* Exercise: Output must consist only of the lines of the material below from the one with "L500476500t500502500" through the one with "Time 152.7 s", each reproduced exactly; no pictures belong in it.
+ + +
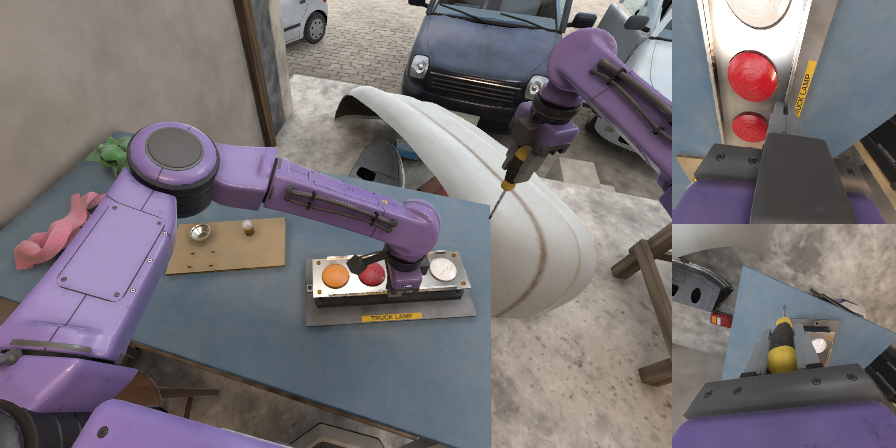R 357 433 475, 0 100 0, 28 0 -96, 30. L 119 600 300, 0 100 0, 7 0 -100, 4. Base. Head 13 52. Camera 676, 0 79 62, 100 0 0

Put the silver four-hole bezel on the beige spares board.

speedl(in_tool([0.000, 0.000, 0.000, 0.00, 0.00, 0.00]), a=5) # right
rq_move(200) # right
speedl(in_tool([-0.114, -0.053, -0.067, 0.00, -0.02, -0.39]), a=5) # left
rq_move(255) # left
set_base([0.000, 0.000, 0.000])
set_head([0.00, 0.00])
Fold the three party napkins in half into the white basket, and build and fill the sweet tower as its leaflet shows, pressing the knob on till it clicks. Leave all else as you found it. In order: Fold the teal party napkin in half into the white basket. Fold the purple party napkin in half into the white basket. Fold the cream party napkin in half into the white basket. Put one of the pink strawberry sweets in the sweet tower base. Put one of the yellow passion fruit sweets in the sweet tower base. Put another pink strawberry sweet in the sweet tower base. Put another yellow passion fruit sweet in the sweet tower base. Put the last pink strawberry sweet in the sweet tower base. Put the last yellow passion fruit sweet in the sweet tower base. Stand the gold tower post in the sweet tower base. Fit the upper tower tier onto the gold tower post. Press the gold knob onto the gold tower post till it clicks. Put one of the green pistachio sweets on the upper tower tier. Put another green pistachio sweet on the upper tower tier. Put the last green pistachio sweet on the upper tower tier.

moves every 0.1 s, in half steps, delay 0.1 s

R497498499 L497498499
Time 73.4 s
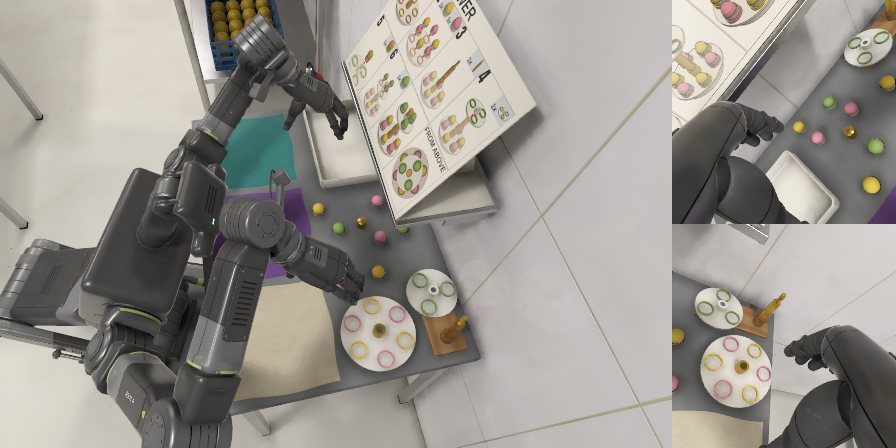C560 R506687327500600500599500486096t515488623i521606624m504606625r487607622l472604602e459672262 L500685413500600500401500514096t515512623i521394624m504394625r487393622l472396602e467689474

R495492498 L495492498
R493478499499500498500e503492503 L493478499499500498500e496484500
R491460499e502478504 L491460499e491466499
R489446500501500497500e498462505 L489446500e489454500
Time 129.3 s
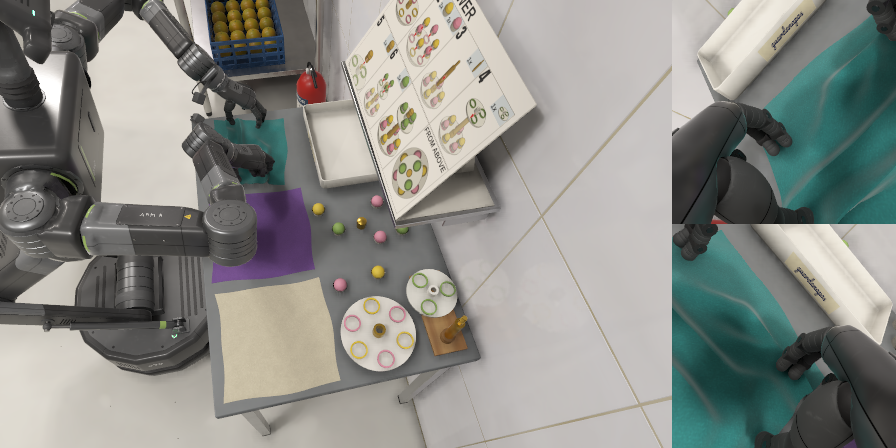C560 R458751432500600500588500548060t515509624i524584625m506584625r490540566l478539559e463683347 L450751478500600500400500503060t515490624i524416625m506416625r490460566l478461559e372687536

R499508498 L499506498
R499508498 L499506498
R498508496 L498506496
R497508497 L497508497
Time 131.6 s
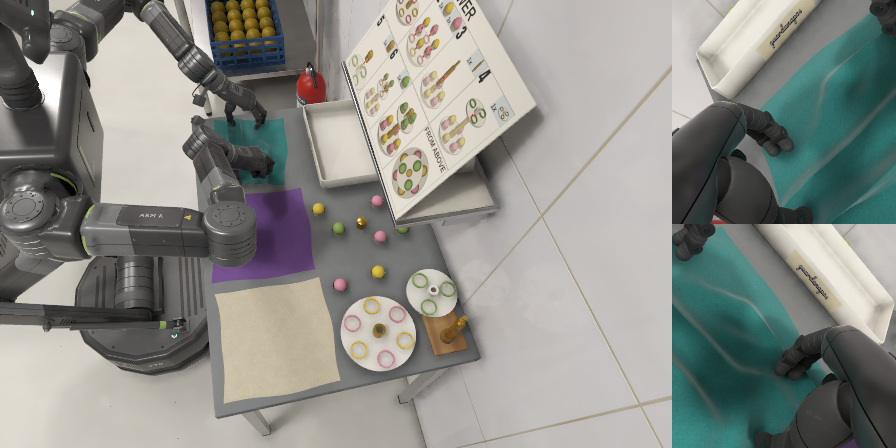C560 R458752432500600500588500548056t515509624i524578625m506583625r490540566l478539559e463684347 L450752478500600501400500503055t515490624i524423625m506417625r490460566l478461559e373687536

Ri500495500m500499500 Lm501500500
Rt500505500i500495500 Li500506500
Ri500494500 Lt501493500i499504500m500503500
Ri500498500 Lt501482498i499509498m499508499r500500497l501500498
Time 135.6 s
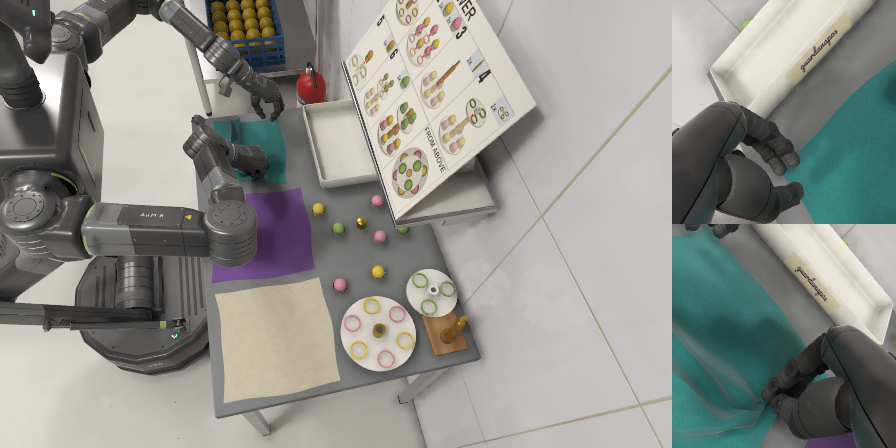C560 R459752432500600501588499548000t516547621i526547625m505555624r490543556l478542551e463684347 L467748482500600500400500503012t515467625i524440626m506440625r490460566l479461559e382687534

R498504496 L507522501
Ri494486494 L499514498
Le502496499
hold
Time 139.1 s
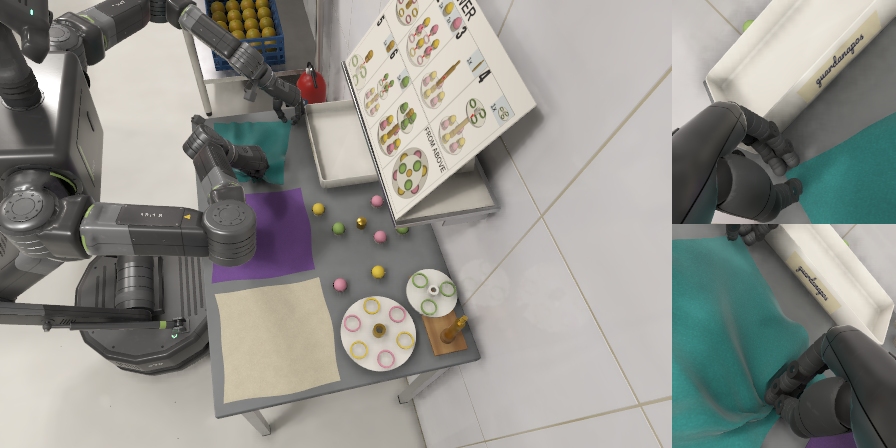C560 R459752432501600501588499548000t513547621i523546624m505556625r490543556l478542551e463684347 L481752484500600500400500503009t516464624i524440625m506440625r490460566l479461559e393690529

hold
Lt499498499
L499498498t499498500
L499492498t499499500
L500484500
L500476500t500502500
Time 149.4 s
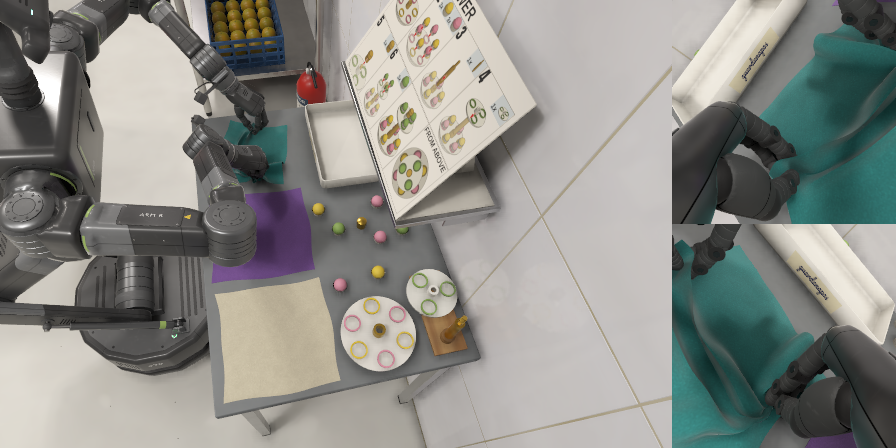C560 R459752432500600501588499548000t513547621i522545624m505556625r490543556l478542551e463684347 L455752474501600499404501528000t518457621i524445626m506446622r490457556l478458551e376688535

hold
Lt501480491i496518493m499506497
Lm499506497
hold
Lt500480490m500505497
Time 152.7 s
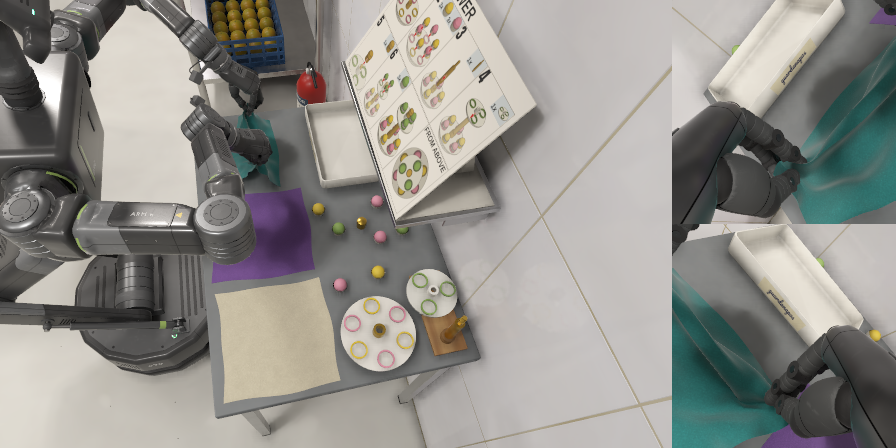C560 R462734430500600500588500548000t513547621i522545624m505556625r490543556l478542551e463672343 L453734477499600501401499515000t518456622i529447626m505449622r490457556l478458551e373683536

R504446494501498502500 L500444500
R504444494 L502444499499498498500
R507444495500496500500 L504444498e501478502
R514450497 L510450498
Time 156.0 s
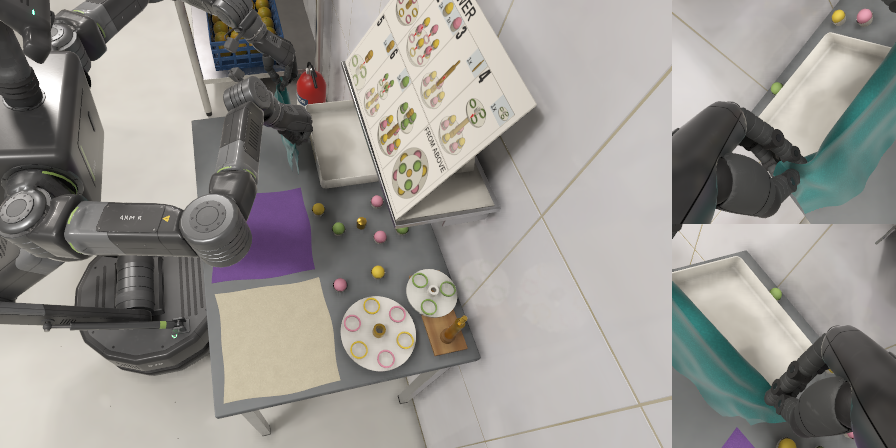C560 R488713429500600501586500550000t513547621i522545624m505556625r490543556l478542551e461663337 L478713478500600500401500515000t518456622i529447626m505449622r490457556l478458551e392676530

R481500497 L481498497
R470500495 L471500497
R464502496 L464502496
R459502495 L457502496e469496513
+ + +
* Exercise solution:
L500476500t500502500
Time 149.4 s
C560 R459752432500600501588499548000t513547621i522545624m505556625r490543556l478542551e463684347 L455752474501600499404501528000t518457621i524445626m506446622r490457556l478458551e376688535

hold
Lt501480491i496518493m499506497
Lm499506497
hold
Lt500480490m500505497
Time 152.7 s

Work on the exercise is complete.